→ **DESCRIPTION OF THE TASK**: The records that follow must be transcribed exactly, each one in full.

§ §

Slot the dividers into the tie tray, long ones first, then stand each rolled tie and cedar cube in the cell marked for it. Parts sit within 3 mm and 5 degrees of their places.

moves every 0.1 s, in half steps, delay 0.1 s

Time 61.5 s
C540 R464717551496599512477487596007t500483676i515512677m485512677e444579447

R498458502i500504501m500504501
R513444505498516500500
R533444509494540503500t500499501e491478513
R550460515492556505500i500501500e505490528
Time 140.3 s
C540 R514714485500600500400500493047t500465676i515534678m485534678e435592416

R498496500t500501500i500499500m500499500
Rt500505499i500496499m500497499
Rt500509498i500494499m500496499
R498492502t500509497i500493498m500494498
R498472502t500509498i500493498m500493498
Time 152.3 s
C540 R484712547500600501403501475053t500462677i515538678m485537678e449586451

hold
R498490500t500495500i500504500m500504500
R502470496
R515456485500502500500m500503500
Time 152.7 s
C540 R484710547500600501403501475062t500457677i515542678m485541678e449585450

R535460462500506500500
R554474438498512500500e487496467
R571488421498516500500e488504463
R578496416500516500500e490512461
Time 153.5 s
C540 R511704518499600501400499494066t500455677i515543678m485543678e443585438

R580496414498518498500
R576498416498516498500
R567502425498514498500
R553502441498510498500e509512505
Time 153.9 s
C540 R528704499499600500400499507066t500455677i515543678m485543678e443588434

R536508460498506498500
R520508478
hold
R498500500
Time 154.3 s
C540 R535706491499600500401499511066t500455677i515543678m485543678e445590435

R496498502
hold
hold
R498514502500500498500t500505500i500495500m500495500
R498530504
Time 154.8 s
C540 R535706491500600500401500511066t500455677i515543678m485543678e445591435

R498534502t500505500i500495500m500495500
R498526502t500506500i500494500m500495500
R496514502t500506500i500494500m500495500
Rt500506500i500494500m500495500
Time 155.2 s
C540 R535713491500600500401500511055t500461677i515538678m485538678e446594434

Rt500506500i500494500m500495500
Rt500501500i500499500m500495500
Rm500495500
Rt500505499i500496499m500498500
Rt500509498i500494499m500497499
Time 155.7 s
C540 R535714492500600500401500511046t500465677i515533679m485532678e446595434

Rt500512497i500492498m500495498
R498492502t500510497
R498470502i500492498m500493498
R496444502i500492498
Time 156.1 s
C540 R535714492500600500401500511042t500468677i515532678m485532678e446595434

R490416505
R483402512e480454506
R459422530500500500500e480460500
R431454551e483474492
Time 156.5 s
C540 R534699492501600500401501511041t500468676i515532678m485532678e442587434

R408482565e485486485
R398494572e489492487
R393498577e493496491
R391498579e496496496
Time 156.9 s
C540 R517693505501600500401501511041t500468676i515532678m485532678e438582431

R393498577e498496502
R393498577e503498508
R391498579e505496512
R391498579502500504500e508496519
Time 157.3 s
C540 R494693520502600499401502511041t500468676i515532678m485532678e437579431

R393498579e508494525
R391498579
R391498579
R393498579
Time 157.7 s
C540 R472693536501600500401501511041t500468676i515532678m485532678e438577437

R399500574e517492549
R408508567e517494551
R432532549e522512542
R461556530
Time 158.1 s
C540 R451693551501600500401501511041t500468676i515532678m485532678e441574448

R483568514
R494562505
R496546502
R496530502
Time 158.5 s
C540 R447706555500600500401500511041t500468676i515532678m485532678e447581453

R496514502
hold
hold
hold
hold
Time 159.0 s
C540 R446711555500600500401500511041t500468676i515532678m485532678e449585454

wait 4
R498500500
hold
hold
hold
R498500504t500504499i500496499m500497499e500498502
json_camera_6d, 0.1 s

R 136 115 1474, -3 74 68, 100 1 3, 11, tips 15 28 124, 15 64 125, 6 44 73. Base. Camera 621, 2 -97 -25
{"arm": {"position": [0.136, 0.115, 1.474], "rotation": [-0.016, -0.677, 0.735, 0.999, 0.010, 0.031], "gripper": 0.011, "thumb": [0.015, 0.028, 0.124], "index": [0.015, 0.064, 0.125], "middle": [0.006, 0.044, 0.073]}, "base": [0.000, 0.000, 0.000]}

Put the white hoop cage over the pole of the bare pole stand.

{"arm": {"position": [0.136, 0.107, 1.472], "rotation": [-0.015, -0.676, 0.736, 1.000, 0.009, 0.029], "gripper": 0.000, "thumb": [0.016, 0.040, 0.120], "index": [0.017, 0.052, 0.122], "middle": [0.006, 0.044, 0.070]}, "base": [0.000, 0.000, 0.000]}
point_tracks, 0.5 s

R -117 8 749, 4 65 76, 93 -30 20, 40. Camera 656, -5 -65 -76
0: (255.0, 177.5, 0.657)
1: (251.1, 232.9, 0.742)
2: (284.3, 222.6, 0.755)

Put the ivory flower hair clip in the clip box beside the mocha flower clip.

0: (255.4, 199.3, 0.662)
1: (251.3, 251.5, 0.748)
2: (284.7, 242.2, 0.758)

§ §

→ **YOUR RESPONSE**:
Slot the dividers into the tie tray, long ones first, then stand each rolled tie and cedar cube in the cell marked for it. Parts sit within 3 mm and 5 degrees of their places.

moves every 0.1 s, in half steps, delay 0.1 s

Time 61.5 s
C540 R464717551496599512477487596007t500483676i515512677m485512677e444579447

R498458502i500504501m500504501
R513444505498516500500
R533444509494540503500t500499501e491478513
R550460515492556505500i500501500e505490528
Time 140.3 s
C540 R514714485500600500400500493047t500465676i515534678m485534678e435592416

R498496500t500501500i500499500m500499500
Rt500505499i500496499m500497499
Rt500509498i500494499m500496499
R498492502t500509497i500493498m500494498
R498472502t500509498i500493498m500493498
Time 152.3 s
C540 R484712547500600501403501475053t500462677i515538678m485537678e449586451

hold
R498490500t500495500i500504500m500504500
R502470496
R515456485500502500500m500503500
Time 152.7 s
C540 R484710547500600501403501475062t500457677i515542678m485541678e449585450

R535460462500506500500
R554474438498512500500e487496467
R571488421498516500500e488504463
R578496416500516500500e490512461
Time 153.5 s
C540 R511704518499600501400499494066t500455677i515543678m485543678e443585438

R580496414498518498500
R576498416498516498500
R567502425498514498500
R553502441498510498500e509512505
Time 153.9 s
C540 R528704499499600500400499507066t500455677i515543678m485543678e443588434

R536508460498506498500
R520508478
hold
R498500500
Time 154.3 s
C540 R535706491499600500401499511066t500455677i515543678m485543678e445590435

R496498502
hold
hold
R498514502500500498500t500505500i500495500m500495500
R498530504
Time 154.8 s
C540 R535706491500600500401500511066t500455677i515543678m485543678e445591435

R498534502t500505500i500495500m500495500
R498526502t500506500i500494500m500495500
R496514502t500506500i500494500m500495500
Rt500506500i500494500m500495500
Time 155.2 s
C540 R535713491500600500401500511055t500461677i515538678m485538678e446594434

Rt500506500i500494500m500495500
Rt500501500i500499500m500495500
Rm500495500
Rt500505499i500496499m500498500
Rt500509498i500494499m500497499
Time 155.7 s
C540 R535714492500600500401500511046t500465677i515533679m485532678e446595434

Rt500512497i500492498m500495498
R498492502t500510497
R498470502i500492498m500493498
R496444502i500492498
Time 156.1 s
C540 R535714492500600500401500511042t500468677i515532678m485532678e446595434

R490416505
R483402512e480454506
R459422530500500500500e480460500
R431454551e483474492
Time 156.5 s
C540 R534699492501600500401501511041t500468676i515532678m485532678e442587434

R408482565e485486485
R398494572e489492487
R393498577e493496491
R391498579e496496496
Time 156.9 s
C540 R517693505501600500401501511041t500468676i515532678m485532678e438582431

R393498577e498496502
R393498577e503498508
R391498579e505496512
R391498579502500504500e508496519
Time 157.3 s
C540 R494693520502600499401502511041t500468676i515532678m485532678e437579431

R393498579e508494525
R391498579
R391498579
R393498579
Time 157.7 s
C540 R472693536501600500401501511041t500468676i515532678m485532678e438577437

R399500574e517492549
R408508567e517494551
R432532549e522512542
R461556530
Time 158.1 s
C540 R451693551501600500401501511041t500468676i515532678m485532678e441574448

R483568514
R494562505
R496546502
R496530502
Time 158.5 s
C540 R447706555500600500401500511041t500468676i515532678m485532678e447581453

R496514502
hold
hold
hold
hold
Time 159.0 s
C540 R446711555500600500401500511041t500468676i515532678m485532678e449585454

wait 4
R498500500
hold
hold
hold
R498500504t500504499i500496499m500497499e500498502
json_camera_6d, 0.1 s

R 136 115 1474, -3 74 68, 100 1 3, 11, tips 15 28 124, 15 64 125, 6 44 73. Base. Camera 621, 2 -97 -25
{"arm": {"position": [0.136, 0.115, 1.474], "rotation": [-0.016, -0.677, 0.735, 0.999, 0.010, 0.031], "gripper": 0.011, "thumb": [0.015, 0.028, 0.124], "index": [0.015, 0.064, 0.125], "middle": [0.006, 0.044, 0.073]}, "base": [0.000, 0.000, 0.000]}

Put the white hoop cage over the pole of the bare pole stand.

{"arm": {"position": [0.136, 0.107, 1.472], "rotation": [-0.015, -0.676, 0.736, 1.000, 0.009, 0.029], "gripper": 0.000, "thumb": [0.016, 0.040, 0.120], "index": [0.017, 0.052, 0.122], "middle": [0.006, 0.044, 0.070]}, "base": [0.000, 0.000, 0.000]}
point_tracks, 0.5 s

R -117 8 749, 4 65 76, 93 -30 20, 40. Camera 656, -5 -65 -76
0: (255.0, 177.5, 0.657)
1: (251.1, 232.9, 0.742)
2: (284.3, 222.6, 0.755)

Put the ivory flower hair clip in the clip box beside the mocha flower clip.

0: (255.4, 199.3, 0.662)
1: (251.3, 251.5, 0.748)
2: (284.7, 242.2, 0.758)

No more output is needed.